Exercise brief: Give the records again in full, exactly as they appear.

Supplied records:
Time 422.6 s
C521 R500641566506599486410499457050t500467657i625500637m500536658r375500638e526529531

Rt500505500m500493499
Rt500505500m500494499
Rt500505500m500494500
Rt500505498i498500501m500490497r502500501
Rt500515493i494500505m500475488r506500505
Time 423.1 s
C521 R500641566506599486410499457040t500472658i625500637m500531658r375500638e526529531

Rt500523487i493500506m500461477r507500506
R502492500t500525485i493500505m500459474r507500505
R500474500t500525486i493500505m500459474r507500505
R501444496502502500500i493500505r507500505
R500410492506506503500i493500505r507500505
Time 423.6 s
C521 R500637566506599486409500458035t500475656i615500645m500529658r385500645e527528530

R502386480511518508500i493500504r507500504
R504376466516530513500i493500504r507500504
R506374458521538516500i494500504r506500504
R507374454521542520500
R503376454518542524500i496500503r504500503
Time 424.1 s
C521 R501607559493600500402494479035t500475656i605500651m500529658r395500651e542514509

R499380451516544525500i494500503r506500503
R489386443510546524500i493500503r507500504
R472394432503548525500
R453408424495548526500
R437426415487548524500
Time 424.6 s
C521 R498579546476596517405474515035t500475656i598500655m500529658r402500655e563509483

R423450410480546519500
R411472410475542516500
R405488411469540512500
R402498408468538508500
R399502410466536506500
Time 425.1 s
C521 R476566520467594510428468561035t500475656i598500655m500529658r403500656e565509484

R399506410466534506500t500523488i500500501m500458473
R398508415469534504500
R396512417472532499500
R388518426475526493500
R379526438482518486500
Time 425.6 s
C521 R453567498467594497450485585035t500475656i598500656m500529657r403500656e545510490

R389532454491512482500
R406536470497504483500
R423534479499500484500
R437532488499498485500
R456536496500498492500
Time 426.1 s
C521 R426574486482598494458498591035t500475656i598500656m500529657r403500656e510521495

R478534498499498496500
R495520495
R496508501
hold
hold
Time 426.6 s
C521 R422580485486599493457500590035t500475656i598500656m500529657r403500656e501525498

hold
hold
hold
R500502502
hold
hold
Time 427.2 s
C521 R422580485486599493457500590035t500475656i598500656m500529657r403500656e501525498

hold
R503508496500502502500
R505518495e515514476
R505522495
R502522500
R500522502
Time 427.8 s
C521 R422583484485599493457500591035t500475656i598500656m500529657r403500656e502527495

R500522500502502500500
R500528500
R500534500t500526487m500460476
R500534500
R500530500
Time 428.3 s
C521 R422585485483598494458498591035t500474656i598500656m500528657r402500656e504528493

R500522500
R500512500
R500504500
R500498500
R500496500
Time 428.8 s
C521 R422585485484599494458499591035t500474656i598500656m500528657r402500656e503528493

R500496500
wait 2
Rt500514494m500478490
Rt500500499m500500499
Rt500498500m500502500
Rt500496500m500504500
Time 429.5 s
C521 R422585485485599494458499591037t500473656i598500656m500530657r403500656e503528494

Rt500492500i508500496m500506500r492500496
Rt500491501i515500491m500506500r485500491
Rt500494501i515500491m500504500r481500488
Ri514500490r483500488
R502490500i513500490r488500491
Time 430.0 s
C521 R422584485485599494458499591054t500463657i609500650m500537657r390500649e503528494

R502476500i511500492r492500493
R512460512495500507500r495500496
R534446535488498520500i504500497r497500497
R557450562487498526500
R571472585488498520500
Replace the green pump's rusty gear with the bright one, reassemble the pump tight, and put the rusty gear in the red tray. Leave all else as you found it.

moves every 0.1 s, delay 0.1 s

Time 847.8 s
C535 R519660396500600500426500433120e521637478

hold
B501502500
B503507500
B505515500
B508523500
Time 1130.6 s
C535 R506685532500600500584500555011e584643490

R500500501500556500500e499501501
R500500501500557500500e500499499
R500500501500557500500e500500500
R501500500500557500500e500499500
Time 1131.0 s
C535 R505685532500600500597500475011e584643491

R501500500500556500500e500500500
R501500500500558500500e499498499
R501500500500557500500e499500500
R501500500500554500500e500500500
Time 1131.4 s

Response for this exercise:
Time 422.6 s
C521 R500641566506599486410499457050t500467657i625500637m500536658r375500638e526529531

Rt500505500m500493499
Rt500505500m500494499
Rt500505500m500494500
Rt500505498i498500501m500490497r502500501
Rt500515493i494500505m500475488r506500505
Time 423.1 s
C521 R500641566506599486410499457040t500472658i625500637m500531658r375500638e526529531

Rt500523487i493500506m500461477r507500506
R502492500t500525485i493500505m500459474r507500505
R500474500t500525486i493500505m500459474r507500505
R501444496502502500500i493500505r507500505
R500410492506506503500i493500505r507500505
Time 423.6 s
C521 R500637566506599486409500458035t500475656i615500645m500529658r385500645e527528530

R502386480511518508500i493500504r507500504
R504376466516530513500i493500504r507500504
R506374458521538516500i494500504r506500504
R507374454521542520500
R503376454518542524500i496500503r504500503
Time 424.1 s
C521 R501607559493600500402494479035t500475656i605500651m500529658r395500651e542514509

R499380451516544525500i494500503r506500503
R489386443510546524500i493500503r507500504
R472394432503548525500
R453408424495548526500
R437426415487548524500
Time 424.6 s
C521 R498579546476596517405474515035t500475656i598500655m500529658r402500655e563509483

R423450410480546519500
R411472410475542516500
R405488411469540512500
R402498408468538508500
R399502410466536506500
Time 425.1 s
C521 R476566520467594510428468561035t500475656i598500655m500529658r403500656e565509484

R399506410466534506500t500523488i500500501m500458473
R398508415469534504500
R396512417472532499500
R388518426475526493500
R379526438482518486500
Time 425.6 s
C521 R453567498467594497450485585035t500475656i598500656m500529657r403500656e545510490

R389532454491512482500
R406536470497504483500
R423534479499500484500
R437532488499498485500
R456536496500498492500
Time 426.1 s
C521 R426574486482598494458498591035t500475656i598500656m500529657r403500656e510521495

R478534498499498496500
R495520495
R496508501
hold
hold
Time 426.6 s
C521 R422580485486599493457500590035t500475656i598500656m500529657r403500656e501525498

hold
hold
hold
R500502502
hold
hold
Time 427.2 s
C521 R422580485486599493457500590035t500475656i598500656m500529657r403500656e501525498

hold
R503508496500502502500
R505518495e515514476
R505522495
R502522500
R500522502
Time 427.8 s
C521 R422583484485599493457500591035t500475656i598500656m500529657r403500656e502527495

R500522500502502500500
R500528500
R500534500t500526487m500460476
R500534500
R500530500
Time 428.3 s
C521 R422585485483598494458498591035t500474656i598500656m500528657r402500656e504528493

R500522500
R500512500
R500504500
R500498500
R500496500
Time 428.8 s
C521 R422585485484599494458499591035t500474656i598500656m500528657r402500656e503528493

R500496500
wait 2
Rt500514494m500478490
Rt500500499m500500499
Rt500498500m500502500
Rt500496500m500504500
Time 429.5 s
C521 R422585485485599494458499591037t500473656i598500656m500530657r403500656e503528494

Rt500492500i508500496m500506500r492500496
Rt500491501i515500491m500506500r485500491
Rt500494501i515500491m500504500r481500488
Ri514500490r483500488
R502490500i513500490r488500491
Time 430.0 s
C521 R422584485485599494458499591054t500463657i609500650m500537657r390500649e503528494

R502476500i511500492r492500493
R512460512495500507500r495500496
R534446535488498520500i504500497r497500497
R557450562487498526500
R571472585488498520500
Replace the green pump's rusty gear with the bright one, reassemble the pump tight, and put the rusty gear in the red tray. Leave all else as you found it.

moves every 0.1 s, delay 0.1 s

Time 847.8 s
C535 R519660396500600500426500433120e521637478

hold
B501502500
B503507500
B505515500
B508523500
Time 1130.6 s
C535 R506685532500600500584500555011e584643490

R500500501500556500500e499501501
R500500501500557500500e500499499
R500500501500557500500e500500500
R501500500500557500500e500499500
Time 1131.0 s
C535 R505685532500600500597500475011e584643491

R501500500500556500500e500500500
R501500500500558500500e499498499
R501500500500557500500e499500500
R501500500500554500500e500500500
Time 1131.4 s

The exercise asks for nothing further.